Все к тому времени обессилели, кто в полудреме находился, кто практически при смерти. Мы все наблюдали, но находились в каком-то отрешенном состоянии. Мы уже не обращали внимания на провода, взрывные устройства, ложились рядом с ними. Мы ждали любого исхода, лишь бы скорее... Мы даже говорили: «Скорей бы уж нас взорвали!» Надежды, что дети смогут это пережить, не было...
К тому же, боевики нам постоянно говорили: «Вы видите? Вы никому не нужны! Россия за вас даже пальцем не шевельнет. Им важно убить как можно больше боевиков любыми средствами, так что вас тоже будут убивать». Честно говоря, мы верили, что они были правы, что исход будет один... Мер же никаких не предпринималось.
- А вы знали, какие требования выдвигали террористы?
- Мы слышали, что они требовали вывода войск из Чечни; освобождения людей, которые находились во Владикавказе, наверное, из числа их боевиков; переговоров с главами трех республик - Ингушетии, Северной Осетии и Чечни.

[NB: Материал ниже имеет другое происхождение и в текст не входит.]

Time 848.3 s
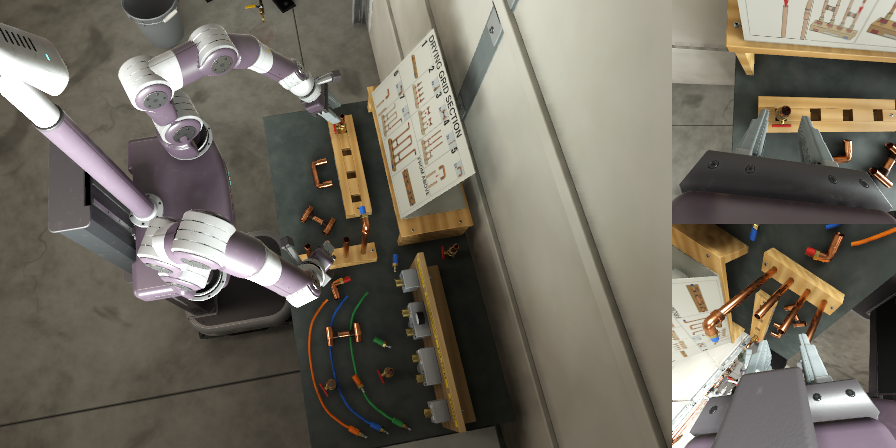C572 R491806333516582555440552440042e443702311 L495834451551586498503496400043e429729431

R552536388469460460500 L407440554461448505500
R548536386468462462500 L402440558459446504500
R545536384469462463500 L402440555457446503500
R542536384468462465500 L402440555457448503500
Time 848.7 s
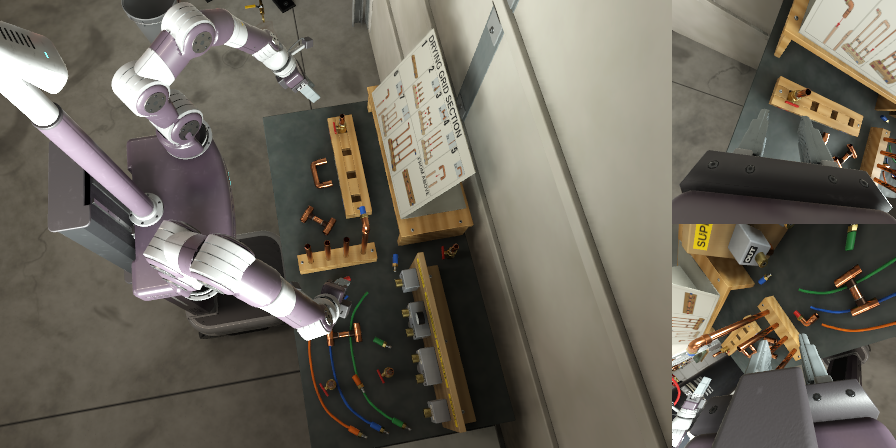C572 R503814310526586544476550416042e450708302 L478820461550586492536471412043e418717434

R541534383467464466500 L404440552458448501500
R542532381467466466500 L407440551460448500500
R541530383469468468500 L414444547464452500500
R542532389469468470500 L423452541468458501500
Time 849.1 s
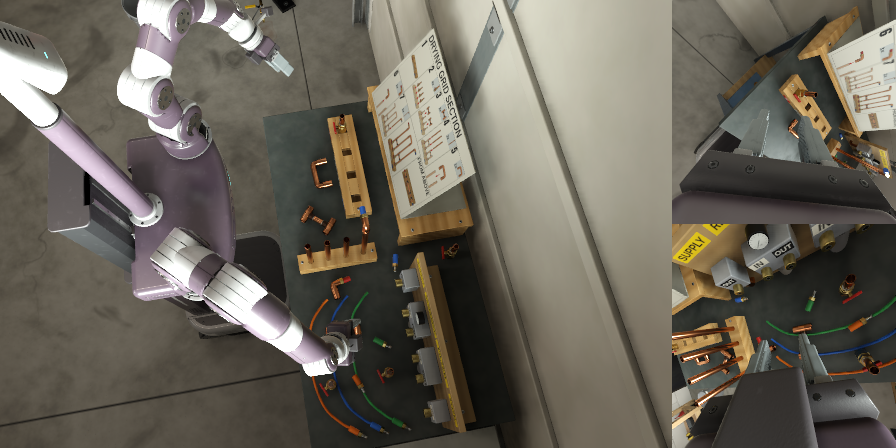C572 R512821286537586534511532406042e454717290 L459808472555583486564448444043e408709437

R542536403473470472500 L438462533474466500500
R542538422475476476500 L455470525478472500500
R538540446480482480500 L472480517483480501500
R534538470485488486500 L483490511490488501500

И нам боевики неоднократно озвучивали: «Ни глава вашей республики, ни главы других республик, никто не хочет выйти, чтобы вам помочь». Вторым лицом после Дзасохова был тогда Мамсуров, и его дети тоже были среди заложников. Я не знаю точно, но говорят, что якобы было предложение вывести его детей, но он сказал, что там, где дети моей республики, там и мои будут. Я не могу утверждать, что это было сказано, но как он мог поступить иначе? Он был бы просто предателем в таком случае...

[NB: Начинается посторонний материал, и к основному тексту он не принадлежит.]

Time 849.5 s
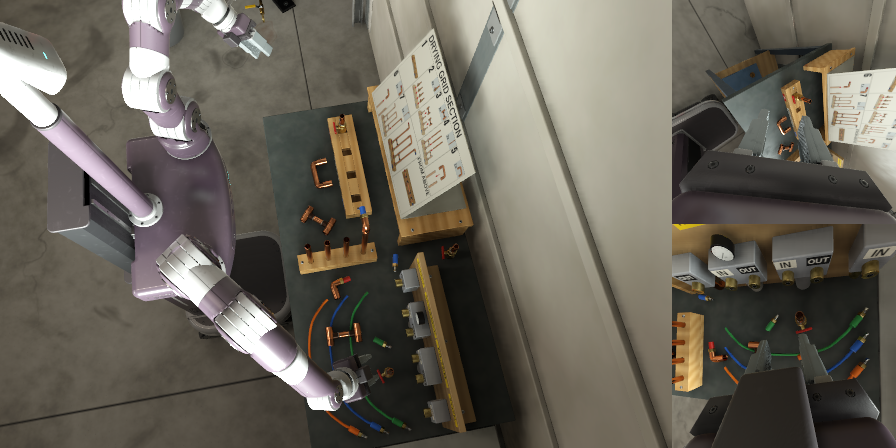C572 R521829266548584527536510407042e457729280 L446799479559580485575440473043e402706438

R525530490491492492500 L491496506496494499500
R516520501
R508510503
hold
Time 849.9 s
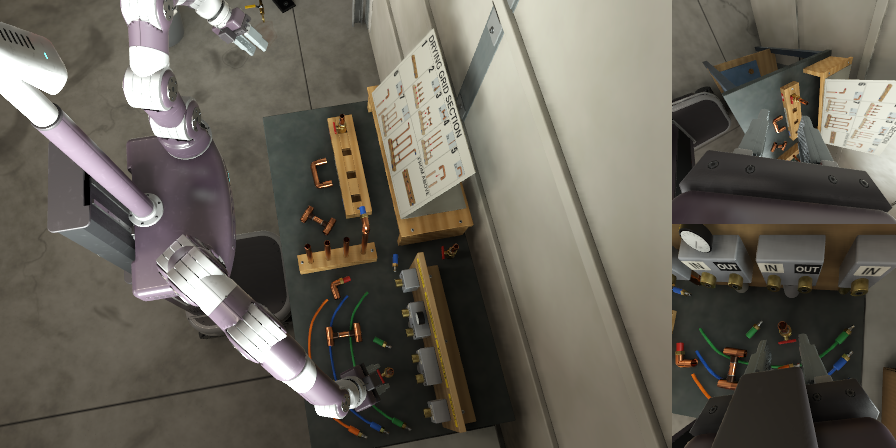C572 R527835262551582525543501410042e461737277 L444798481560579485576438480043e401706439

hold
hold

- Как произошел первый взрыв?
- Взрыв произошел совершенно неожиданно.
Одно взрывное устройство лежало на стуле практически у наших ног. И после взрыва я подумала, что если бы взорвалось это устройство, от нас бы просто ничего не осталось. Скорее всего, взрыв произошел или в центре зала, или там, где находятся шведские стенки. Там как раз больше всего людей и погибло. Было ощущение, что нас всех как будто облило кипятком. Все тело кололо, горело. Нас подбросило сантиметров на 10-15 от пола. Первая мысль была, что своего ребенка я больше живым не увижу, потому что ребенок такое пережить не может.
Тут же произошел следующий взрыв. Меня и контузило, и оглушило. Звуки стали размазанными - стрельба, крики, стоны... Мы находились около двери, которая была завалена партами, сейфами, чтобы никто не убежал. И во время взрывов это все рухнуло, и люди стали бежать в эту дверь, в них стали стрелять, и люди стали падать. Я ощущала тяжесть этих тел и понимала, что раз я что-то еще чувствую, значит, я жива. Но я понимала, что меня сейчас или затопчут, или я просто задохнусь. Я пыталась попятиться назад и кричала: «Дамир, беги!», - надеясь, что он меня услышит.
Потихоньку я смогла выбраться из этого месива - были слышны хрипы, стоны, вокруг много крови. А когда я смогла оглядеться, я увидела жуткую картину... Причем я не смотрела назад на дверь, а смотрела вглубь зала. Передо мной на коленях стоял боевик и кричал мне: «Беги! Сейчас еще одна взорвется!»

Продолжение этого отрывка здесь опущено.